Dentre suas responsabilidades profissionais anteriores, incluem-se a participação no Comitê Executivo da International Standing Conference on the History of Education (ISCHE) e o mandato como Presidente da seção dos Estados Unidos da América da Sociedade de Educação Comparada e Internacional (Comparative and International Education Society (CIES). Co-edita a revista European Education, afiliada à Sociedade Comparada e Educacional da Europa (Comparative and Education Society of Europe - CESE), e integra os conselhos editoriais de várias revistas acadêmicas, incluindo Cadernos de História da Educação. Suas pesquisas examinam a circulação global de políticas e práticas educacionais com ênfase particular nas maneiras pelas quais as escolas funcionam como locais de resistência à imposição cultural a pessoas, povos, sociedades e mundos. Interessa-se também por metodologias de pesquisa em educação comparada, especificamente interrogando-se como as noções de contexto, nação, transnacional e globalização/global podem ser reconceitualizadas. Por fim, dedica-se ainda à história do afeto e da emoção na educação, com foco na história do tédio na escola.
Pela amplitude de sua produção e pelo reconhecimento internacional que Noah Sobe desfruta na comunidade de historiadores da educação, em 2015, participou como convidado do VIII Congresso Brasileiro de História da Educação, ocorrido na cidade de Maringá. Na oportunidade, integrou a mesa-redonda intitulada Arquivos e Fontes na História da Educação, apresentando a comunicação “Fontes, Teorias, Escolarização e Infância: Afeto e Corporeidade nas Escolas Progressistas Norte-Americanas do Amanhã”, posteriormente publicada no livro História da Educação, Matrizes Interpretativas e Internacionalização, organizado por José Gondra, Maria Cristina Machado e Regina Simões para a EdUFES (2017).
Mesmo antes disso, o historiador da educação estadunidense já era conhecido por suas publicações em português.

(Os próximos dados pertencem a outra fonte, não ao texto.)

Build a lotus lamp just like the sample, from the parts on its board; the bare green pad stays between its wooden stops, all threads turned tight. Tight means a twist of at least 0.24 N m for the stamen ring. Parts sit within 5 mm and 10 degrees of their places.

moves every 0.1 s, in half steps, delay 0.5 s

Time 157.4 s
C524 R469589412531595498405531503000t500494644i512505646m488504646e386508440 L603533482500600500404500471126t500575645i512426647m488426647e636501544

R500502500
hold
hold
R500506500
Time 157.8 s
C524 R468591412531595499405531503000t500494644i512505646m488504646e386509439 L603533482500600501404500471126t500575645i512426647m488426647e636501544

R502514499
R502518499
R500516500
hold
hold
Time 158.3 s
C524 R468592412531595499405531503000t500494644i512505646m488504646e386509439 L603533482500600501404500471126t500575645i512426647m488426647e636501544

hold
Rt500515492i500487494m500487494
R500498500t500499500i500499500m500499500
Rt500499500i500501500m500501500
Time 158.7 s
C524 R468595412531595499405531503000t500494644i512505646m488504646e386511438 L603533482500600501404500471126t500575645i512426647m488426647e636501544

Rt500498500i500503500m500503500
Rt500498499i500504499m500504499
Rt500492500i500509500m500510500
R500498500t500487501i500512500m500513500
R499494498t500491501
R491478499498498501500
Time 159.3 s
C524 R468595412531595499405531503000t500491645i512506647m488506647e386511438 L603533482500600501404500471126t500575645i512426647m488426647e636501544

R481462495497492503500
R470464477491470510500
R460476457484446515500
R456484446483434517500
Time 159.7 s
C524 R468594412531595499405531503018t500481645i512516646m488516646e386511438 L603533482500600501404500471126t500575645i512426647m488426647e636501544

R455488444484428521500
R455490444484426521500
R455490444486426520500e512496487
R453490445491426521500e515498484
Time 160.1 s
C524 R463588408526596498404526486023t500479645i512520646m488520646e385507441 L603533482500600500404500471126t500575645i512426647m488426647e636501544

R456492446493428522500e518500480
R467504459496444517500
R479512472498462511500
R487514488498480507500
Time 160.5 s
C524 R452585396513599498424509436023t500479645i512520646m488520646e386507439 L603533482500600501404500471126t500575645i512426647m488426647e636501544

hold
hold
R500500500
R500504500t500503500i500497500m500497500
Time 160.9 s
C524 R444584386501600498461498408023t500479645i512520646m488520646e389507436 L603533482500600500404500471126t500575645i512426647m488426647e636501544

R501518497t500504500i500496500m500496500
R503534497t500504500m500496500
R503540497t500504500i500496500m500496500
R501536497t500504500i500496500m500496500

A primeira delas saiu em 2012, na Revista Brasileira de História da Educação. Tematizava a atuação de John Dewey no entreguerras, fazendo uso do ferramental da história transnacional. O artigo foi traduzido ao português por Bruno Bontempi Jr. e revela a colaboração de pesquisa nutrida pelos dois investigadores, antecedendo a disseminação dos trabalhos de Noah Sobe no Brasil.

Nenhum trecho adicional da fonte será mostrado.